Anpassung und Radikalisierung. Dynamiken der Populärkultur(en) im östlichen Europa vor dem Krieg
Das Verbundprojekt untersucht Entwicklungsdynamiken in den Populärkulturen in Belarus, Polen, Russland, Ukraine und Ungarn seit den 1980er Jahren in interdisziplinärer und vergleichender Perspektive. Zusammen mit dem Leibniz-Institut für Geschichte und Kultur des östlichen Europa in Leipzig (GWZO), dem Leibniz-Zentrum für Zeithistorische Forschung Potsdam (ZZF) und der Professur für Slavische Literatur- und Kulturwissenschaft (Schwerpunkt Polonistik) an der Universität Potsdam werden unter Federführung des ZfL in einer Reihe von Fallstudien unterschiedliche Phänomene und Genres der Populärkultur erforscht. Die Teilprojekte widmen sich aus literaturwissenschaftlicher, historischer sowie kultur- und medienwissenschaftlicher Perspektive populärkulturellen Phänomenen und Figuren in den verschiedenen Genres: von Literatur, Film und bildender Kunst über Fernsehserien, Volks- und Popmusik, Videos, Memes, Wandmalerei und Graffiti bis zum Politjournalismus und den sozialen Medien. Die vergleichende interdisziplinäre Untersuchung populärkultureller Produkte und Trends verspricht neue Erkenntnisse über deren Dynamiken vom euphorischen Aufbruch der Demokratisierung in den 1980er und 1990er Jahren bis zum gegenwärtigen Erstarken nationalistischer Ideologien und rechtspopulistischer bzw. autoritärer politischer Strukturen. Die Anlage des Projekts erlaubt es zudem, Gemeinsamkeiten und Unterschiede zwischen den untersuchten spät- und postsozialistischen nationalen Populärkulturen und ihrer Entwicklung darzustellen.
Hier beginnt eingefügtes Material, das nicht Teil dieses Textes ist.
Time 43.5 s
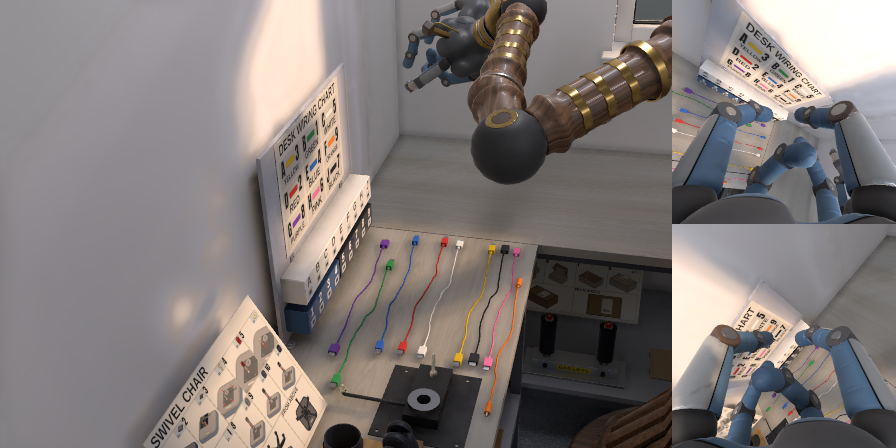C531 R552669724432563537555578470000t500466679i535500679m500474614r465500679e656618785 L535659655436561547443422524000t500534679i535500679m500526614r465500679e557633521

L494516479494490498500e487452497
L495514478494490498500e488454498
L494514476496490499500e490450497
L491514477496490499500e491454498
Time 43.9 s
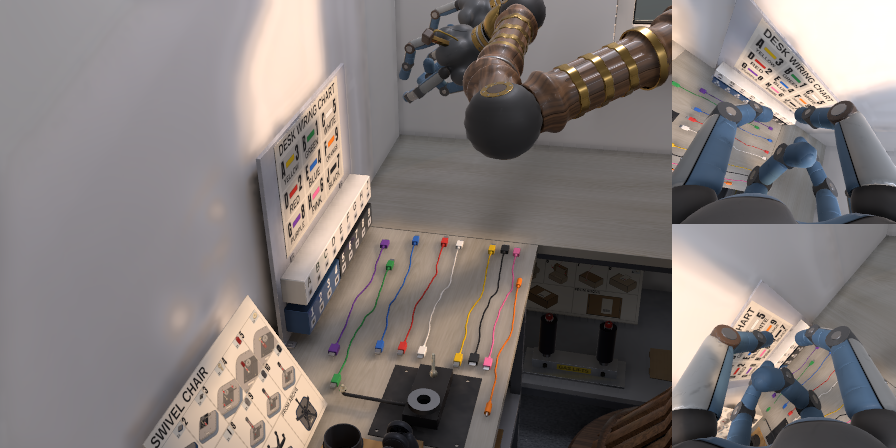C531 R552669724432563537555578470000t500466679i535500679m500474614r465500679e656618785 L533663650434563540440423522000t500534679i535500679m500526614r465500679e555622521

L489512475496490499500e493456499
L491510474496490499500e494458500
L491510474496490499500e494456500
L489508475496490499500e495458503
Als Indikator und Booster gesellschaftlicher Stimmungen kommt der Populärkultur eine Schlüsselrolle beim Verständnis gesellschaftlich-politischer Prozesse zu. In den Ländern Ost- und Ostmitteleuropas erfüllt die Populärkultur seit den 1980ern zudem spezifische Funktionen: Sie diente der Vermittlung westlicher Trends, Bilder und Erzählungen genauso wie der Neudefinition nationaler, religiöser oder auch staatssozialistischer Symboliken und Narrative. Im Hinblick auf Gesellschafts-, Familien-, Heimat- und andere Identitätsmodelle kann sie Vorstellungen von Modernität, Zeitgeist und materiellem Wohlstand mit sowohl progressiven als auch konservativen Werten verknüpfen. So ist Populärkultur Vehikel von kollektiven Wünschen und Träumen, ebenso wie von latenten Frustrationen und Ängsten. Sie kann zur subkulturellen, oppositionellen bzw. dissidentischen Radikalisierung, aber auch zu eher unkritischem Konsumverhalten und zur Normalisierung von nationalistischen Diskursen beitragen. Das Verbundprojekt untersucht insbesondere, welche ästhetischen und medialen Mittel populärkulturelle Produkte und Praktiken nutzen und wie sie politisch wirkmächtig werden und so die gesellschaftlichen Debatten in den untersuchten Kulturen prägen. Um einer einseitigen Betrachtung von Populärkultur als einer Form von Gegenkultur und ›Widerstand‹ gegen kulturelle Hierarchien und Machtstrukturen zu entgehen, widmet sich das Projekt auch ihren problematischen Potenzialen. Diese sind nicht nur in der Kommerzialisierung zu suchen, sondern auch in der populistischen Radikalisierung und diskursiven Anpassung an politische Machtverhältnisse.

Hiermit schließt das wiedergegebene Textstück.